Oigo el testimonio de un ex jugador profesional de basket que sufrió acoso escolar, hasta humillaciones que le llevaron a plantearse seriamente el suicidio. Es el día a día de nuestros colegios e institutos. Y sobre ese acoso reina la ley del silencio. Los chulos o chulas, que en esto hay igualdad de género, campan a sus anchas ante el silencio miedoso de compañeros que no quieren líos y de profesores que , en muchísimos casos, no alcanzan a valorar la gravedad de ese sufrimiento y de ese acoso en medio de la «omertá».

Ninguna ley ha cuestionado la formación del profesorado, que además de preparación cultural y pedagógica requiere de lo más importante y decisivo: querer su profesión. Un maestro o maestra sin vocación contamina el ambiente del aula. Pero como lo de la vocación no se detecta en unas oposiciones sólo queda el remedio de actuar a sabiendas de su forma de trabajar, de su forma de tratar a sus alumnos, de comprobar si aplica la pedagogía de la entrega amorosa a su sagrada misión o es un «trabajador de la enseñanza» que a la mínima pide bajas laborales y cumple su horario a regañadientes por un sueldo para comer. Ninguna ley, y si la hay, nadie pone en cuestión la expulsión inmediata del cuerpo de aquellos que acuden a las aulas desganados y no digamos de aquellos que conscientes del acoso escolar prefieren mirar para otro lado. Que los hay. Más de los debidos. De la misma manera que se evalúa al alumnado debe evaluarse la tarea del profesorado. El Estado no puede ser el refugio de incompetentes.

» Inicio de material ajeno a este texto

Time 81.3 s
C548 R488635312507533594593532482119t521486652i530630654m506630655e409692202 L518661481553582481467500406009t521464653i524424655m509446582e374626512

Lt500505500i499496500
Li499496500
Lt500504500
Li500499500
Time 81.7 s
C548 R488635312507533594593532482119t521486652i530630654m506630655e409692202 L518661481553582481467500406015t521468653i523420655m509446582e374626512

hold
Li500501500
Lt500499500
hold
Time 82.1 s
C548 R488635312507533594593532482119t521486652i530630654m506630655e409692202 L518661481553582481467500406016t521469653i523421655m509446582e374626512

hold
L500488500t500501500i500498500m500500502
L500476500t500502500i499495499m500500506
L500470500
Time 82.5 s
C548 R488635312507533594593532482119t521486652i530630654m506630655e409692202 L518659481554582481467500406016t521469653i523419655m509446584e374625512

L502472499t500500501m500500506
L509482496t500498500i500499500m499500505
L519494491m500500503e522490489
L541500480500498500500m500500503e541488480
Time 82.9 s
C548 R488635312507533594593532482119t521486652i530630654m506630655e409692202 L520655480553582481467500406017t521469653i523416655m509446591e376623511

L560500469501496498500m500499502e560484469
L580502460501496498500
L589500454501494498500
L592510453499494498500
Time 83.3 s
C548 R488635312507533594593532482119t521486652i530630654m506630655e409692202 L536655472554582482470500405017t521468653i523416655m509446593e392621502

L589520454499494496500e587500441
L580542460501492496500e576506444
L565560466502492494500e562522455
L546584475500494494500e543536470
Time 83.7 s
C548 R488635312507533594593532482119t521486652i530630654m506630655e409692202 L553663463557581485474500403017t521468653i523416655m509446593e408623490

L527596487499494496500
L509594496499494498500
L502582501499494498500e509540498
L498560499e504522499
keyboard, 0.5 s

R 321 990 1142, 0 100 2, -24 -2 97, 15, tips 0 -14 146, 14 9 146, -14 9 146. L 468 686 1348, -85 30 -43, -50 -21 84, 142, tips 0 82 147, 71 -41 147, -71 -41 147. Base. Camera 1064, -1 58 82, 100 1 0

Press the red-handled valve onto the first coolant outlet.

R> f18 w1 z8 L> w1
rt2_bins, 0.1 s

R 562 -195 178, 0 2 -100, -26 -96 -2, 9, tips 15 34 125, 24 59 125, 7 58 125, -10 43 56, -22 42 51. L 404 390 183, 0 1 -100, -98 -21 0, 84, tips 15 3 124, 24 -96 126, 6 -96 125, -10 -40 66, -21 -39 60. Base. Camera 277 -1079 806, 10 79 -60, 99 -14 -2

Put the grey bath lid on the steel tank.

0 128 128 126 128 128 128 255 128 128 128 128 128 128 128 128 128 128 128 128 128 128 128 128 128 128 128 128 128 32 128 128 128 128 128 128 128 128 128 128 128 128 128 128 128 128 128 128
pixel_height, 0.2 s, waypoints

Muchas leyes, infinitas reglamentaciones, indisimulables intereses ideológicos y olvido de algo crucial: educar al hombre, entender la individualidad de cada niño. Horas y horas de charlas, de paseos, de consejos, de manos a los hombros, de ganarse la admiración y el respeto del alumno, que sentirá el calor y la cercanía de un verdadero maestro, aunque ese día no supere la clasificación de las gimnospermas y angiospermas. Con maestros así seguro que empezará a romperse el silencio de los acosos. Cuando el alumno o alumna acosados tenga un maestro al que confesar. Cuando ese maestro que lo es, prefiera el compromiso con su deber formativo al cómodo silencio de la nómina segura.